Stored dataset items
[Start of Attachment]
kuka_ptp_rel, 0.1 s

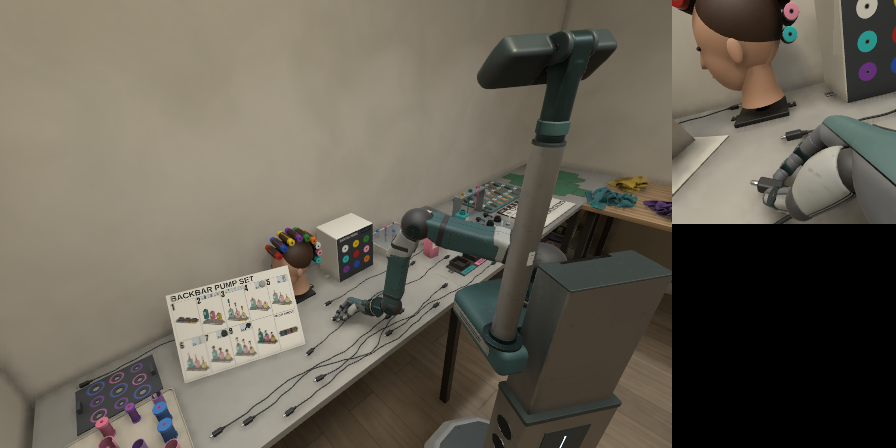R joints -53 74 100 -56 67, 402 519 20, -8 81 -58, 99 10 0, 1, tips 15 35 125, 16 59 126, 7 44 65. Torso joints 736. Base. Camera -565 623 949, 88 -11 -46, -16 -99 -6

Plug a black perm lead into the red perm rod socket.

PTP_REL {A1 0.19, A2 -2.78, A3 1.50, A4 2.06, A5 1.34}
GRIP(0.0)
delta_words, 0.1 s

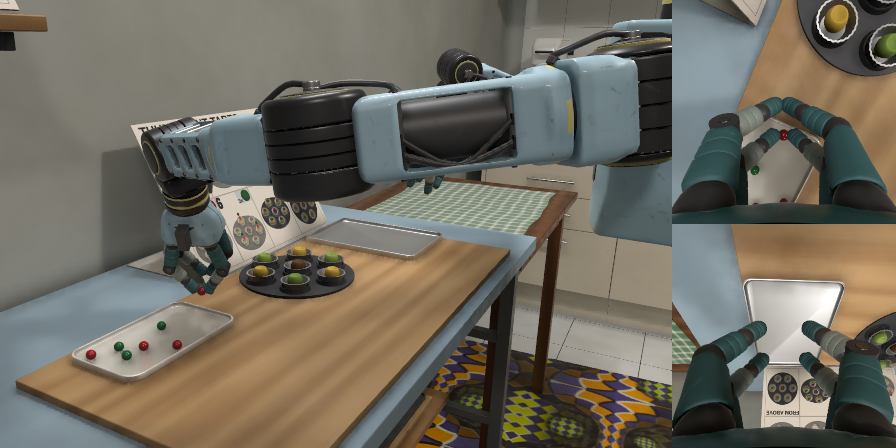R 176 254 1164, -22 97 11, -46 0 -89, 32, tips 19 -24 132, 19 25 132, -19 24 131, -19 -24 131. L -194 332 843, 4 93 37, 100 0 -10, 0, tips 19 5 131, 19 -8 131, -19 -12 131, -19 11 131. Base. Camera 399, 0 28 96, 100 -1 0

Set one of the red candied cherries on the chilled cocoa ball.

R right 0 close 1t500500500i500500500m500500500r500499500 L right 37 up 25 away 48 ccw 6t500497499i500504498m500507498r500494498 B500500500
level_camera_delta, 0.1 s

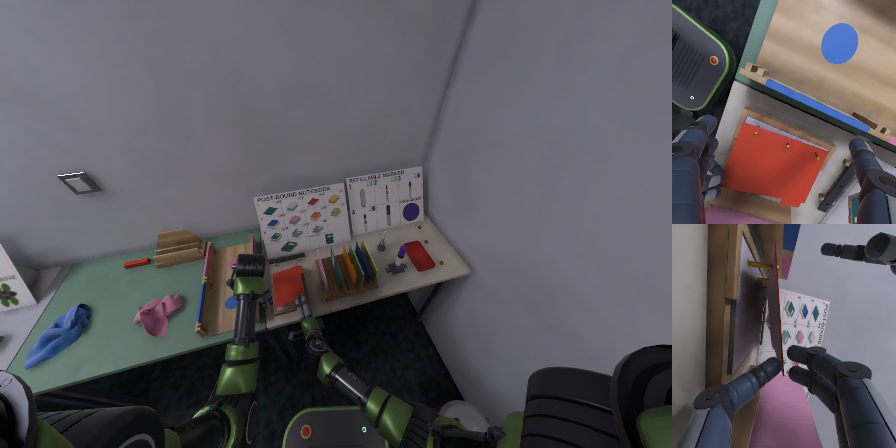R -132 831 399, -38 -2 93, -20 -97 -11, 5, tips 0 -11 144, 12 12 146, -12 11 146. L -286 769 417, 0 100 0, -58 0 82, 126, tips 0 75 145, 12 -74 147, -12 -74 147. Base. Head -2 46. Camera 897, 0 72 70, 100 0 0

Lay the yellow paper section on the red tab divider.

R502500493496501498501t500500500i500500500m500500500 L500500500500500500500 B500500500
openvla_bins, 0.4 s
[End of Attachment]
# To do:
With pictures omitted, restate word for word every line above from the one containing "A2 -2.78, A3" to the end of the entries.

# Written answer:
PTP_REL {A1 0.19, A2 -2.78, A3 1.50, A4 2.06, A5 1.34}
GRIP(0.0)
delta_words, 0.1 s

R 176 254 1164, -22 97 11, -46 0 -89, 32, tips 19 -24 132, 19 25 132, -19 24 131, -19 -24 131. L -194 332 843, 4 93 37, 100 0 -10, 0, tips 19 5 131, 19 -8 131, -19 -12 131, -19 11 131. Base. Camera 399, 0 28 96, 100 -1 0

Set one of the red candied cherries on the chilled cocoa ball.

R right 0 close 1t500500500i500500500m500500500r500499500 L right 37 up 25 away 48 ccw 6t500497499i500504498m500507498r500494498 B500500500
level_camera_delta, 0.1 s

R -132 831 399, -38 -2 93, -20 -97 -11, 5, tips 0 -11 144, 12 12 146, -12 11 146. L -286 769 417, 0 100 0, -58 0 82, 126, tips 0 75 145, 12 -74 147, -12 -74 147. Base. Head -2 46. Camera 897, 0 72 70, 100 0 0

Lay the yellow paper section on the red tab divider.

R502500493496501498501t500500500i500500500m500500500 L500500500500500500500 B500500500
openvla_bins, 0.4 s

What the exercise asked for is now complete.